N-(2-hydroxyethyl)ethylenediaminetriacetic acid

Administrative data

Description of key information

Additional information

Data were available for structural analogues, hence read across and molecular weight corrections have been applied, see also the read across justification in section 13.

A number of studies have been done to investigate short term effects on fish of HEDTA, including one study on a marine species (Scophthalmus maximus) (Schlumberger Dowell, 1999) and a number of studies on freshwater species. In the marine species, no mortalities were reported at the maximum exposure concentration of 738 mg/L, recalculated to H3HEDTA would give 592 mg/L.
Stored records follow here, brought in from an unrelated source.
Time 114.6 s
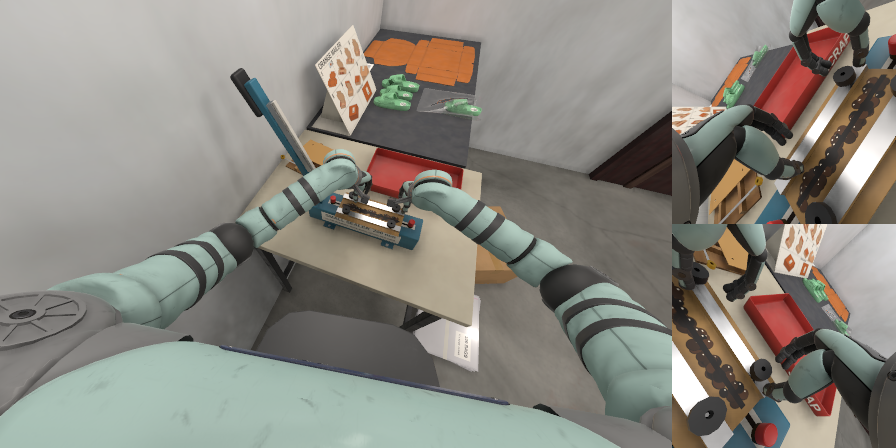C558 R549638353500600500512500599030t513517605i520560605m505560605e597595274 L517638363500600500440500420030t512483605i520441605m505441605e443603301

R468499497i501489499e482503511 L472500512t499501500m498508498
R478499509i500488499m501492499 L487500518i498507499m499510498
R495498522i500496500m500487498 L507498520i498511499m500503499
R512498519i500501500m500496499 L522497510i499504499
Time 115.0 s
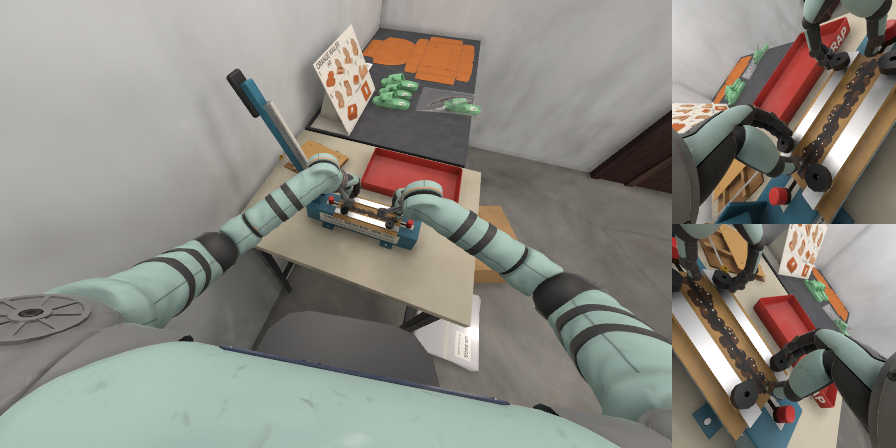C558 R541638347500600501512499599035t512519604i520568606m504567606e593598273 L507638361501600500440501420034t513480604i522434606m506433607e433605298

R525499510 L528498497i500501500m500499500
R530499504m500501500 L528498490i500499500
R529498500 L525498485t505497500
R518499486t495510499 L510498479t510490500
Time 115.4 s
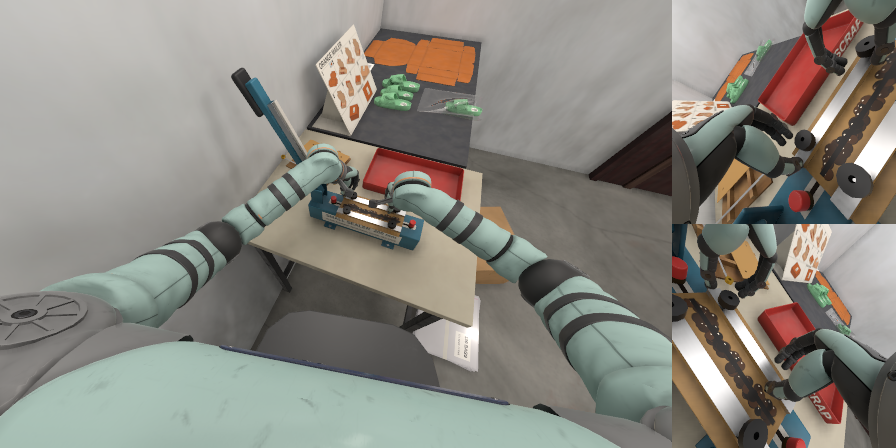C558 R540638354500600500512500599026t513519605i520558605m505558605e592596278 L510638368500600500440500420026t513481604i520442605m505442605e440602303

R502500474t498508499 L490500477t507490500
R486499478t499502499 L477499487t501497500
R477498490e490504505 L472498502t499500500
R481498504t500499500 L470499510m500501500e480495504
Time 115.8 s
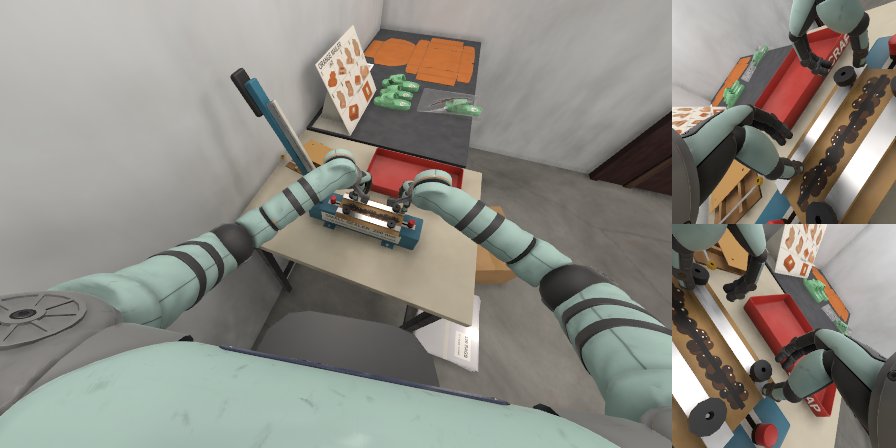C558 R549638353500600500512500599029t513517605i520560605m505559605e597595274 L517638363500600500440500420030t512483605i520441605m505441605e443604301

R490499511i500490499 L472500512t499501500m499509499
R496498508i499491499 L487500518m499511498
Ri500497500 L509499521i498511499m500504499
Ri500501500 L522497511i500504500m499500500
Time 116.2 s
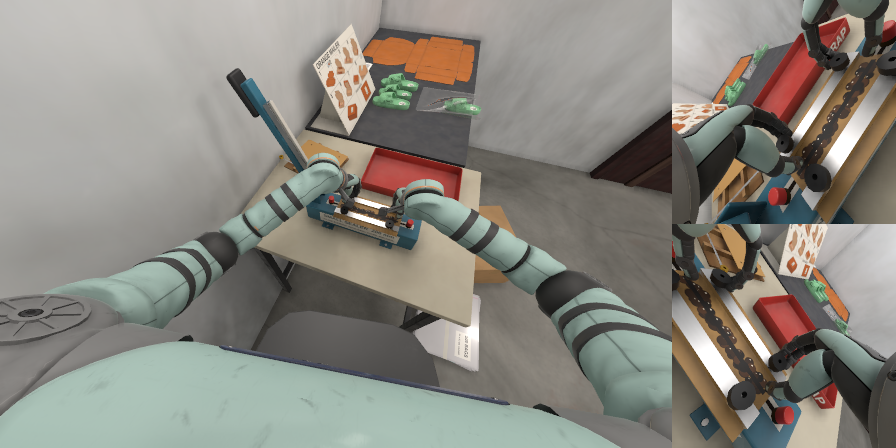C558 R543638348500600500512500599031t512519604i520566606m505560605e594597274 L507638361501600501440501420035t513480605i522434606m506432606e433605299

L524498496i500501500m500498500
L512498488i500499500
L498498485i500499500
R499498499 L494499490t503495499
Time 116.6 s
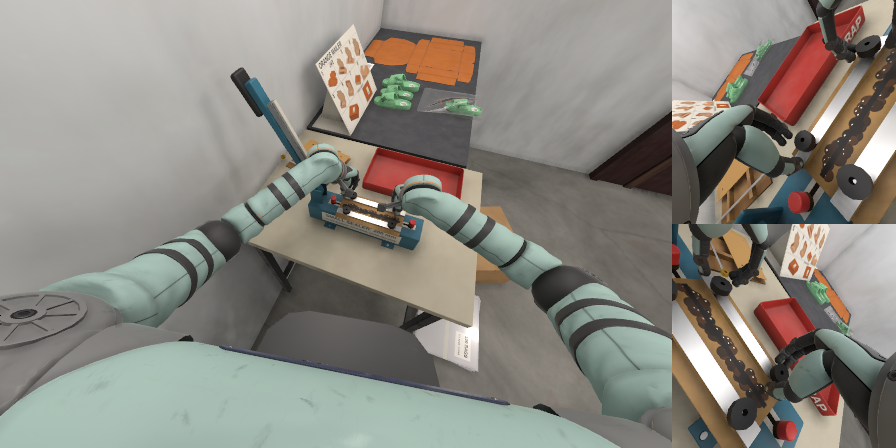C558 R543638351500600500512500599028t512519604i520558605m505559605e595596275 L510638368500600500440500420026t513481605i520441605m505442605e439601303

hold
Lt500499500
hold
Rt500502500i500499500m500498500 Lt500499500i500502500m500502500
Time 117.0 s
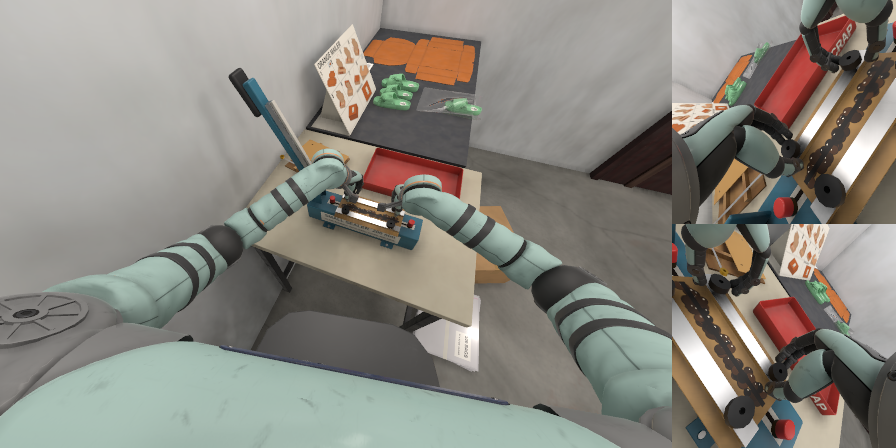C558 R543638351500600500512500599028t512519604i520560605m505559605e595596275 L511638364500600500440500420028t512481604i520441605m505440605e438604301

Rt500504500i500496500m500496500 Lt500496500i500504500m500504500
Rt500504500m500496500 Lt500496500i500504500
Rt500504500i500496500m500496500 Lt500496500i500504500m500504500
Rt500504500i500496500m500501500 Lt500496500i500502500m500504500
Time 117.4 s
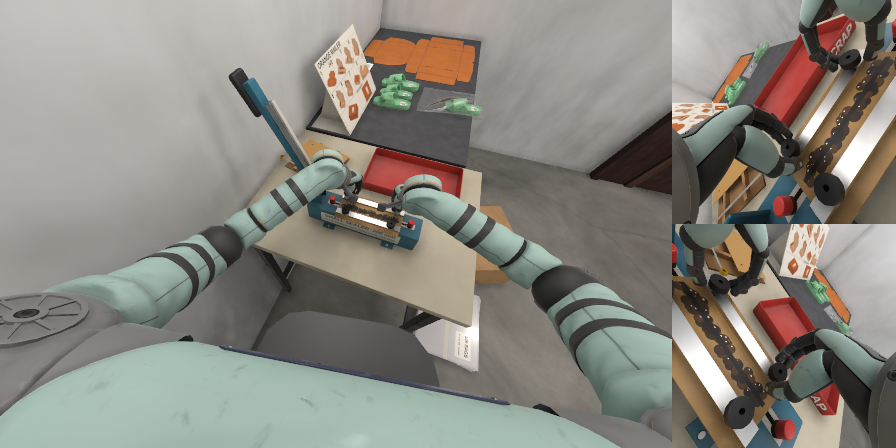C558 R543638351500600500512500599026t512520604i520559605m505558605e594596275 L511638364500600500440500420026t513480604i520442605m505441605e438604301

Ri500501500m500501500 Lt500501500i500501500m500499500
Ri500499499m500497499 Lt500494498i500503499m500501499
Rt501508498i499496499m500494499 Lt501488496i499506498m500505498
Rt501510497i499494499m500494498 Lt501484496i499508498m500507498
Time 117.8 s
Data from the freshwater studies reveal an LC50 of 808 mg/L in Lepomis macrochirus, 372 mg/L in Pimephales promelas and between 862 and 1861 mg/L in Leuciscus idus. These all indicate that acute toxicity to fish is low. Recalculation to H3HEDTA gives the worst case LC50 of 299 mg/L.

There are no available studies on the long term toxicity of exposure to HEDTA to Fish. Read-across to EDTA is considered appropriate based on similar ionisation potentials for EDTA and HEDTA. Long-term toxicity of CaNa2EDTA on freshwater fish was measured in an early life study with Brachydanio rerio (BASF, 2001). Results indicated a NOEC of greater than 25.7 mg/L after 35 days exposure, recalculated to H3HEDTA gives >= 18.5 mg/L.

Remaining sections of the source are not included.